Canrenone binds to and blocks the AR in vitro.[28] However, relative to spironolactone, canrenone is described as having very weak affinity for the AR.[49] In accordance, replacement of spironolactone with canrenone in male patients has been found to reverse spironolactone-induced gynecomastia, suggesting that canrenone is comparatively much less potent in vivo as an antiandrogen.[28] As such, based on the above, the antiandrogenic effects of spironolactone are considered to be largely due to other metabolites rather than due to canrenone.[28][50][51] In accordance, 7α-TS and 7α-TMS have been found to possess approximately equivalent affinity for the rat prostate AR relative to that of spironolactone, thus likely accounting for the retention of the antiandrogenic activity of spironolactone.[30]
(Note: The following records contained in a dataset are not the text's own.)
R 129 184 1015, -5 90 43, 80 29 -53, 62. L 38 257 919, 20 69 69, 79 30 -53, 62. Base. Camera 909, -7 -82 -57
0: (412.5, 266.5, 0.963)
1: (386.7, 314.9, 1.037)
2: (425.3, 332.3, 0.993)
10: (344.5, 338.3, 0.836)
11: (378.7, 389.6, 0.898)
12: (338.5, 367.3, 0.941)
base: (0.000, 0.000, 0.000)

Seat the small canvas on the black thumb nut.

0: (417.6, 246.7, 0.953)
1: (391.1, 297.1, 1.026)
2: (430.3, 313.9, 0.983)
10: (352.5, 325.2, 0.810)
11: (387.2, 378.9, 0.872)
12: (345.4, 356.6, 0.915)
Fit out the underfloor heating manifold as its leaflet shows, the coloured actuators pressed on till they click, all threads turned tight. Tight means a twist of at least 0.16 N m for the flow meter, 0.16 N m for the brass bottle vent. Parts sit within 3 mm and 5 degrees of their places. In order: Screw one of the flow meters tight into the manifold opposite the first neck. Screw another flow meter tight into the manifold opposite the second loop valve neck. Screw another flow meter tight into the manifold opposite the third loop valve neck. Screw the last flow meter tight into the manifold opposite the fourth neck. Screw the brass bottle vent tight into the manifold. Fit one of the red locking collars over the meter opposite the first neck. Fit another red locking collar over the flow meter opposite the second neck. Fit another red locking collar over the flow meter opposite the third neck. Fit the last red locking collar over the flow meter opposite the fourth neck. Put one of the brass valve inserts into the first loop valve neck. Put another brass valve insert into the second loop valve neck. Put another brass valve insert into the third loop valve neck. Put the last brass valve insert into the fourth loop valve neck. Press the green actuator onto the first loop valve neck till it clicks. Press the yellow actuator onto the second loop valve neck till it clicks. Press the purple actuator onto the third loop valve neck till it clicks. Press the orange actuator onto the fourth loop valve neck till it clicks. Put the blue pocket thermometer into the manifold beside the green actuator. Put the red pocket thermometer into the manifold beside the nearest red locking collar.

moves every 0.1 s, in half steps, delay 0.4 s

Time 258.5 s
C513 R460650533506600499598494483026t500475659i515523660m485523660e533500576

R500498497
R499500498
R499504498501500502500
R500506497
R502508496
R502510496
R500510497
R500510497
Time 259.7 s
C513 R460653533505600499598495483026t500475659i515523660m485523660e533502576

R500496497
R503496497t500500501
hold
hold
Spironolactone is described as having relatively weak antiandrogenic activity.[52][49][53][54] Nonetheless, it is useful as an antiandrogen in women, who have low androgen levels compared to men.[55][56] In addition, considerable incidences of gynecomastia, decreased libido, and erectile dysfunction have been reported in men taking very high doses of spironolactone (200 to 400 mg/day).[55]
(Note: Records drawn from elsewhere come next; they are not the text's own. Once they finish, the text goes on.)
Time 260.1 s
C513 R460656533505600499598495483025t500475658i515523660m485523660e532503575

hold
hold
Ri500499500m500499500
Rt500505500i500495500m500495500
Spironolactone has been found to have effectiveness in the treatment of hirsutism in women at a dosage of as low as 50 mg/day.[60] The effectiveness of spironolactone in the treatment of hirsutism in women has been found to be near-significantly greater at a dosage of 100 mg/day relative to a dosage of 200 mg/day (19% ± 8% and 30% ± 3% reduction in hair shaft diameter, respectively; p = 0.07).[61][62][35] Levels of free testosterone were unchanged, suggesting that the antiandrogenic efficacy of spironolactone was due exclusively to direct AR blockade.[61][62] In addition, other studies have found that 100 mg/day spironolactone is significantly or near-significantly inferior to 500 mg/day flutamide in improving symptoms of acne and hirsutism.[63][64][65] One study compared placebo and dosages of spironolactone of 50, 100, 150, and 200 mg/day in the treatment of acne in women and observed progressive increases in response rates up to the 200 mg/day dosage.[35][66] These findings suggest that the antiandrogenic effectiveness of spironolactone is not maximal below a dosage of 200 mg/day, and are in accordance with the typical dosage range of spironolactone of 50 to 200 mg/day in women.[63][52][67][66]
Studies have found that spironolactone is associated with a significantly lower risk of prostate cancer in men (HR = 0.69).[68][69] This was apparent for high-dose spironolactone, using doses of 75 mg/day and above (HR = 0.74).[68] Conversely, lower doses of spironolactone (<75 mg/day) were not associated with a decreased risk of prostate cancer (HR = 0.99).[68] Levels of prostate-specific antigen (PSA) were assessed and were found to be significantly lower in spironolactone-treated men.[68] The decreased incidence of prostate cancer with spironolactone was hypothesized to be due to its known antiandrogenic activity.[68]